I hated JavaScript. When I could, I would use a transpiled language or a heavy library so I didn’t have to touch it. The whole idea seemed stupid. The globals, callbacks, binding… Then, all of a sudden, functional code, all the buzz words and obnoxious hipsters waving hands and screaming about how cool the new features of (insert ES version here) were. It looked like JavaScript was a new Star Wars movie, by the behavior of its loyal fans. Every time a new feature was announced or a library got popular, you could see tons of hipsters with JS t-shirts all over the internet arguing against anything else, like you would need to refactor everything to use this new code sugar syntax improvement.

Let me make this clear: this is not a rant against any language, framework or technology, this is nothing but a story of how I learned to broad my view and change my routine to embrace something different.
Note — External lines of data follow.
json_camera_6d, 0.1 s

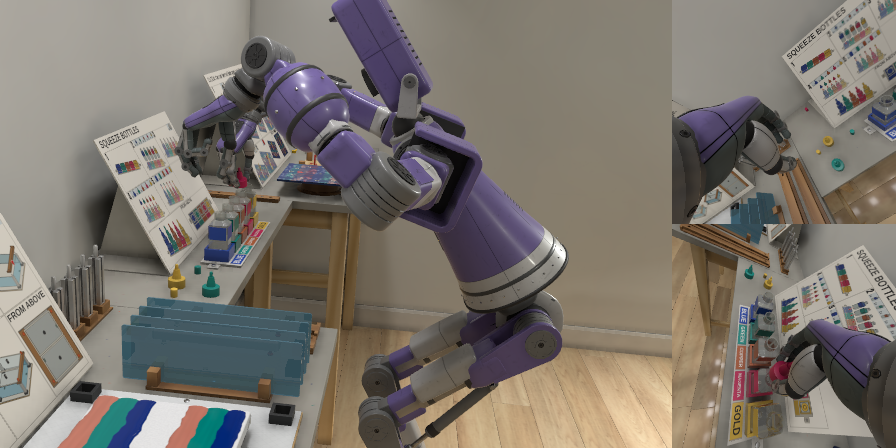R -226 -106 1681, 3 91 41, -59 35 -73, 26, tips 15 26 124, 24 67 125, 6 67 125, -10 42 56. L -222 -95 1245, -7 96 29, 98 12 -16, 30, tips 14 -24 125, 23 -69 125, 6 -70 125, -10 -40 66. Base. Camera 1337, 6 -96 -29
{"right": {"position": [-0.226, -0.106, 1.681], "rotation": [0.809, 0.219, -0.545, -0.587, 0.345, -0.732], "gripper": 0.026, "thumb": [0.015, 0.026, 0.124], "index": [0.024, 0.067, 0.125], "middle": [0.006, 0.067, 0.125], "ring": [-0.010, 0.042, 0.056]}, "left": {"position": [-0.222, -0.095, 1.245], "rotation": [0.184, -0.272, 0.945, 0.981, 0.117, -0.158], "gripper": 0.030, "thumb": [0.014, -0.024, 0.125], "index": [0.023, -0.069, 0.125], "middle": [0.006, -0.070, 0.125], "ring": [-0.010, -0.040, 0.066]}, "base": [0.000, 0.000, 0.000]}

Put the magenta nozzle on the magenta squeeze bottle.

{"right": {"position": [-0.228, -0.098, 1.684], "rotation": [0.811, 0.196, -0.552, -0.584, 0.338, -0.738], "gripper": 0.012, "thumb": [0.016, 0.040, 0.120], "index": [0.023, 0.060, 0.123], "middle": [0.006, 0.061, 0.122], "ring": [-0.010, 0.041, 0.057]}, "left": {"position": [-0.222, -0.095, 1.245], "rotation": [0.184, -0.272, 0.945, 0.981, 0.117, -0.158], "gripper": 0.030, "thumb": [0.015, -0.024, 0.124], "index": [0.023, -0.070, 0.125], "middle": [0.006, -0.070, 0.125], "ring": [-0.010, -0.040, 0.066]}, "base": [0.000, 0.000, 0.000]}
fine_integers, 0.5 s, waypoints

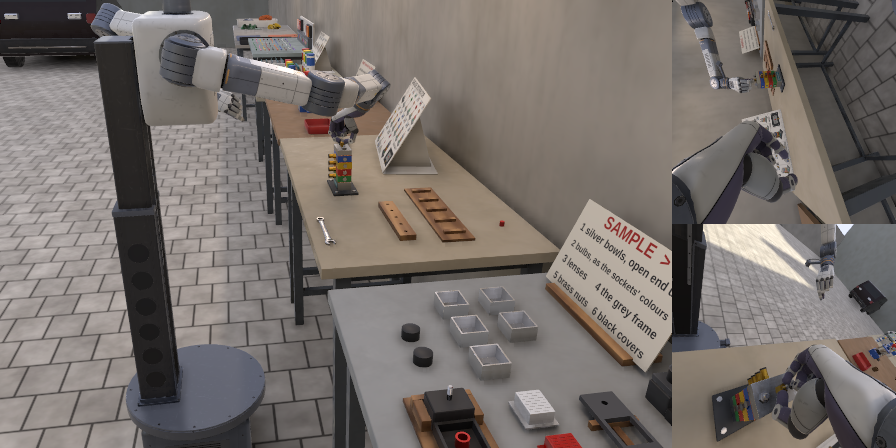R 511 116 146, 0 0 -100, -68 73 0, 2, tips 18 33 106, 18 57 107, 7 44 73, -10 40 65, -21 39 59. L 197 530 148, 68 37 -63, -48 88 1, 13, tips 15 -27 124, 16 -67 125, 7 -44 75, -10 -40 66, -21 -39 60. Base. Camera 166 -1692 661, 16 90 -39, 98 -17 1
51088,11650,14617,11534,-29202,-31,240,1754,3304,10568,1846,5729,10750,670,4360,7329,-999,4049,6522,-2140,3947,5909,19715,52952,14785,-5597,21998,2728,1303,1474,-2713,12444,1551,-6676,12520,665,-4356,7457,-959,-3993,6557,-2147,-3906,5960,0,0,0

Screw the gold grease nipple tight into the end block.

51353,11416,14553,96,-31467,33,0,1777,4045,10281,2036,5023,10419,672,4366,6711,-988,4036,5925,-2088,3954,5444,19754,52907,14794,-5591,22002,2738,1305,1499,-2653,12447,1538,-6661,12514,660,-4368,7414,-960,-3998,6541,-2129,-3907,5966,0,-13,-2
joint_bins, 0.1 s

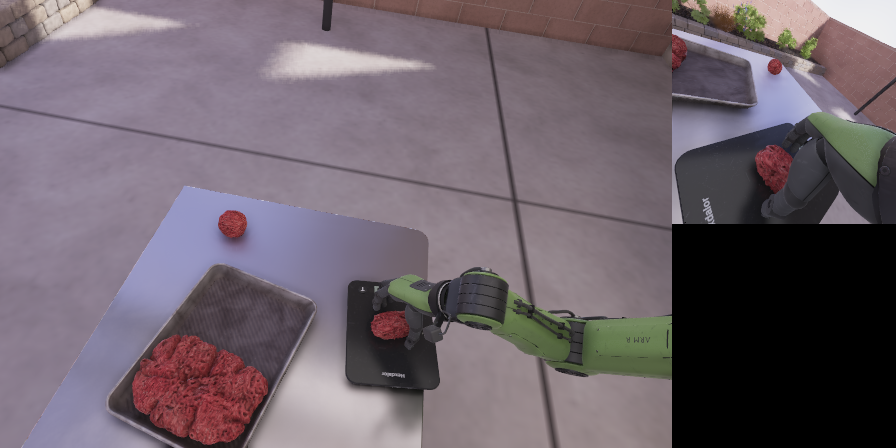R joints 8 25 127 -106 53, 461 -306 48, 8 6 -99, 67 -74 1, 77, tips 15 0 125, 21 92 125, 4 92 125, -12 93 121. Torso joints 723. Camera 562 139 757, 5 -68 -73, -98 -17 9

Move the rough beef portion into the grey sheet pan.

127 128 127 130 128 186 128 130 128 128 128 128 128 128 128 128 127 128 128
The fear of dealing with JS was something I dealt with all the time, everybody said it was awful and broken. Everything seemed like a hack, never a solution. But guess what? It can be a solution.

As time went by I started to look more and more at JS code, waiting anxiously to see the badly written, poorly designed ideas and talk about its flaws. It didn’t happen. A lot of good code is written in JavaScript. I don’t think any other programming language has a community so conscious about codding standards and best practices than JS.

Most Node.js developers know the ins and outs of the language and at least know what a promise is or how to use async/await to improve old codebases.

PHP, on the other hand, is lagging far behind on this matter. The overall concern about best practices and standards is unsatisfactory. The last projects I’ve been into were so awful I couldn’t even believe. One had a ‘helper.php’ file, with 12k+ LOC, with the same functions repeated over and over, waiting for it to be refactored, imported manually into each class of what used to be a Laravel app and 60+ ternary operators on each controller to check things that weren’t even being used anymore. I’ve seen good PHP, it looks great, is readable and understandable, but bad PHP can get as hellish as bad JS.

When it comes to frontend, nowadays you’ll hardly deal with bad code if you don’t want to (for loops inside for loops inside an if statement, variables named ‘a’, etc). You’ll probably never try to guess what will return from the callback’s callback’s callback. The libraries and frameworks are getting as powerful as they can be, providing ways to create an webapp, a pwa, a hybrid mobile app or even native mobile apps.

Now I’m developing most of my code on JS, be it backend or frontend. The ability to use the same code on both sides is a HUGE feature. Axios, for example, is used on both sides for HTTP communication (between microservices and between client/server).

JavaScript isn’t a monster anymore (it can be, but only if you try very hard), you can use it without feeling dirty by the end of the day. At least try it, like you should try every language you come across. Take a look at Golang, Erlang, Ruby, Python, C++, Lua, Bash, Vimscript, Java, C#, study as much as you can, but first of all, take a look at the language you detest the most… You may end up loving it.

Although it grew a lot, JavaScript is not the best language out there, neither should be treated as the One Language to Rule then All. It’s a beautiful, tiny language, that can be really great for some specific problems, but we do not live on no Middle-Earth, there’s no magic at all. There are options and decisions. So no. JS is not the last hype train we’ll see, neither the only viable way for software developers on 2018, but it won’t hurt you to try it.